HMI: Hierarchical Knowledge Management for Efficient Multi-Tenant Inference in Pretrained Language Models
Zhang, Jun, Wang, Jue, Li, Huan, Shou, Lidan, Chen, Ke, Chen, Gang, Xie, Qin, Xie, Guiming, Gong, Xuejian
The significant computational demands of pretrained language models (PLMs), which often require dedicated hardware, present a substantial challenge in serving them efficiently, especially in multi-tenant environments. To address this, we introduce HMI, a Hierarchical knowledge management-based Multi-tenant Inference system, designed to manage tenants with distinct PLMs resource-efficiently. Our approach is three-fold: Firstly, we categorize PLM knowledge into general, domain-specific, and task-specific. Leveraging insights on knowledge acquisition across different model layers, we construct hierarchical PLMs (hPLMs) by extracting and storing knowledge at different levels, significantly reducing GPU memory usage per tenant. Secondly, we establish hierarchical knowledge management for hPLMs generated by various tenants in HMI. We manage domain-specific knowledge with acceptable storage increases by constructing and updating domain-specific knowledge trees based on frequency. We manage task-specific knowledge within limited GPU memory through parameter swapping.

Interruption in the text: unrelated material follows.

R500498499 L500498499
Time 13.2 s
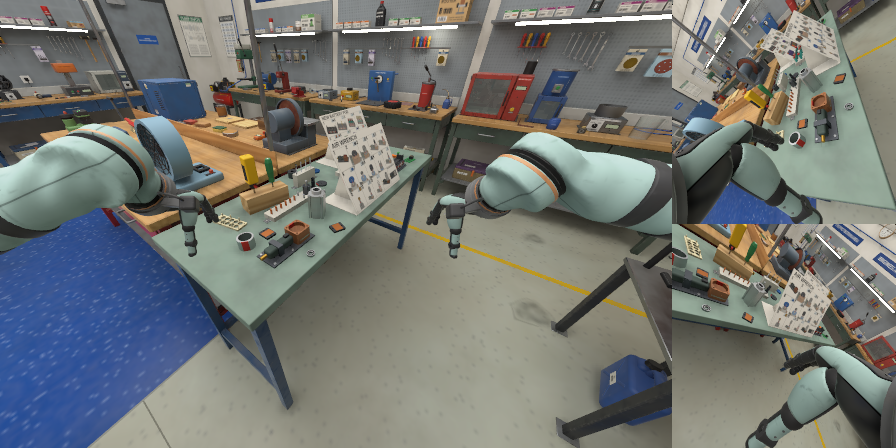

Finally, we propose system optimizations to enhance resource utilization and inference throughput. These include fine-grained pipelining via hierarchical knowledge prefetching to overlap CPU and I/O operations with GPU computations, and optimizing parallel implementations with batched matrix multiplications. Our experimental results demonstrate that the proposed HMI can efficiently serve up to 10,000 hPLMs (hBERTs and hGPTs) on a single GPU, with only a negligible compromise in accuracy.